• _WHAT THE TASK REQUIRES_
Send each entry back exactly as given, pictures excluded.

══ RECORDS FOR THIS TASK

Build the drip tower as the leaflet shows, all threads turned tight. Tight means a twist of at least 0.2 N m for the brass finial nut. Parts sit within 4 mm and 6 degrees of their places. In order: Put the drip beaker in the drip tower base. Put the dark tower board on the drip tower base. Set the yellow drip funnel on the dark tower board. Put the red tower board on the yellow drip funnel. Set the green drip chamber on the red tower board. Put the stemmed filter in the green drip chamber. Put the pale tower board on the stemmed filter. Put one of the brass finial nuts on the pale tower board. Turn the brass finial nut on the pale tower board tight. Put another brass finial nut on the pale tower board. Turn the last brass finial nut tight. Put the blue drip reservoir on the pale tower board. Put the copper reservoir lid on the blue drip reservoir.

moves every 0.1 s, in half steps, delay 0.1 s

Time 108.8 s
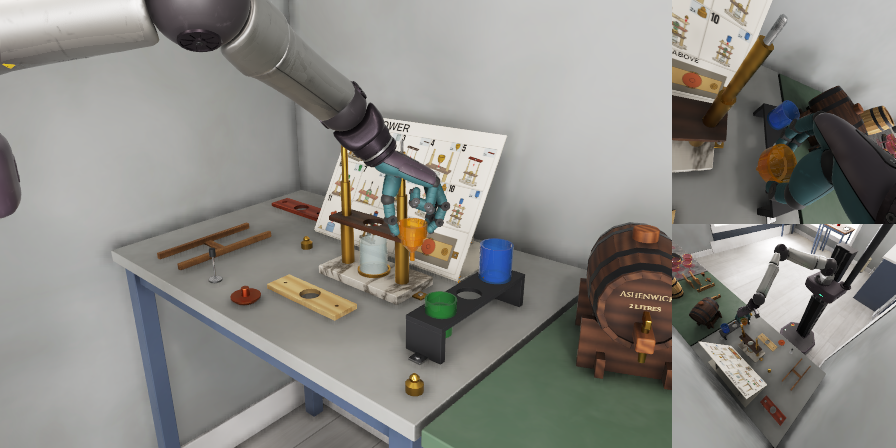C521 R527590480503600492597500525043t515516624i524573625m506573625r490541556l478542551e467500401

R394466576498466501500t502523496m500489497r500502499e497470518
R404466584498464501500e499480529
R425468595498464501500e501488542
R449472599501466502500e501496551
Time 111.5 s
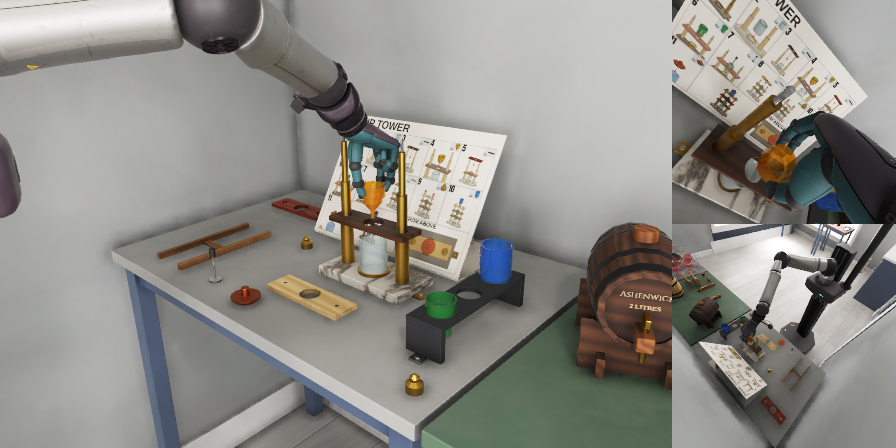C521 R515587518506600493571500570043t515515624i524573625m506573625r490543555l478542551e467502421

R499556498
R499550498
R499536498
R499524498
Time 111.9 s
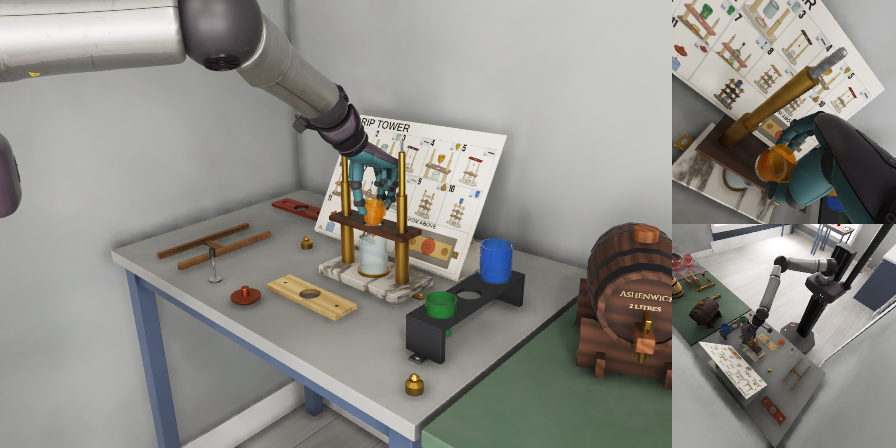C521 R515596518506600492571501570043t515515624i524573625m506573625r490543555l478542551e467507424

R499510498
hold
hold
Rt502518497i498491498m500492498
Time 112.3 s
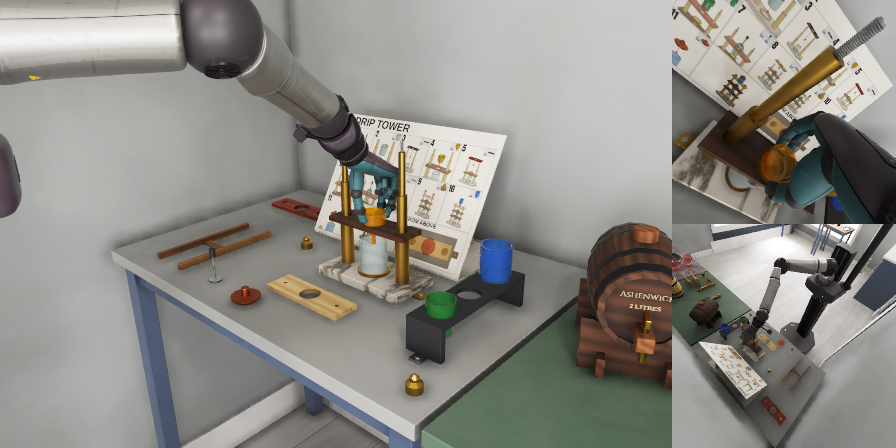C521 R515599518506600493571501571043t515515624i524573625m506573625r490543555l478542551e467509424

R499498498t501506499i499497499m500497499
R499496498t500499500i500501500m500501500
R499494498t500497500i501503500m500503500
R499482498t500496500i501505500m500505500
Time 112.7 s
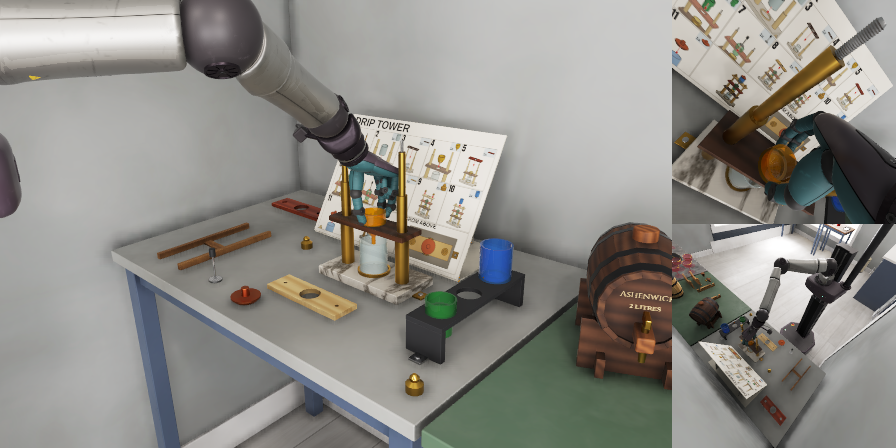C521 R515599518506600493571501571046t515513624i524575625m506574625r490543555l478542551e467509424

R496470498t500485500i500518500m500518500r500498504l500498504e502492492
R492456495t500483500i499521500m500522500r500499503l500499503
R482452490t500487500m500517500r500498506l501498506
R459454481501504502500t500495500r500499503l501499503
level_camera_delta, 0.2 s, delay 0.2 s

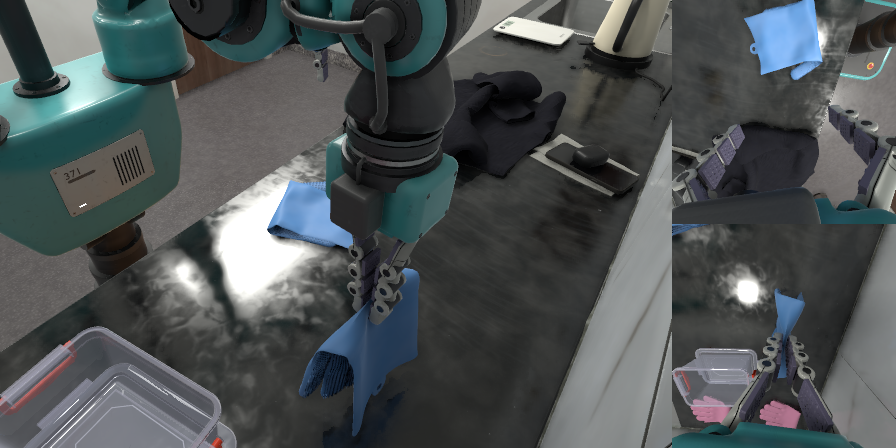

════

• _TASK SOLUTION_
Build the drip tower as the leaflet shows, all threads turned tight. Tight means a twist of at least 0.2 N m for the brass finial nut. Parts sit within 4 mm and 6 degrees of their places. In order: Put the drip beaker in the drip tower base. Put the dark tower board on the drip tower base. Set the yellow drip funnel on the dark tower board. Put the red tower board on the yellow drip funnel. Set the green drip chamber on the red tower board. Put the stemmed filter in the green drip chamber. Put the pale tower board on the stemmed filter. Put one of the brass finial nuts on the pale tower board. Turn the brass finial nut on the pale tower board tight. Put another brass finial nut on the pale tower board. Turn the last brass finial nut tight. Put the blue drip reservoir on the pale tower board. Put the copper reservoir lid on the blue drip reservoir.

moves every 0.1 s, in half steps, delay 0.1 s

Time 108.8 s
C521 R527590480503600492597500525043t515516624i524573625m506573625r490541556l478542551e467500401

R394466576498466501500t502523496m500489497r500502499e497470518
R404466584498464501500e499480529
R425468595498464501500e501488542
R449472599501466502500e501496551
Time 111.5 s
C521 R515587518506600493571500570043t515515624i524573625m506573625r490543555l478542551e467502421

R499556498
R499550498
R499536498
R499524498
Time 111.9 s
C521 R515596518506600492571501570043t515515624i524573625m506573625r490543555l478542551e467507424

R499510498
hold
hold
Rt502518497i498491498m500492498
Time 112.3 s
C521 R515599518506600493571501571043t515515624i524573625m506573625r490543555l478542551e467509424

R499498498t501506499i499497499m500497499
R499496498t500499500i500501500m500501500
R499494498t500497500i501503500m500503500
R499482498t500496500i501505500m500505500
Time 112.7 s
C521 R515599518506600493571501571046t515513624i524575625m506574625r490543555l478542551e467509424

R496470498t500485500i500518500m500518500r500498504l500498504e502492492
R492456495t500483500i499521500m500522500r500499503l500499503
R482452490t500487500m500517500r500498506l501498506
R459454481501504502500t500495500r500499503l501499503
level_camera_delta, 0.2 s, delay 0.2 s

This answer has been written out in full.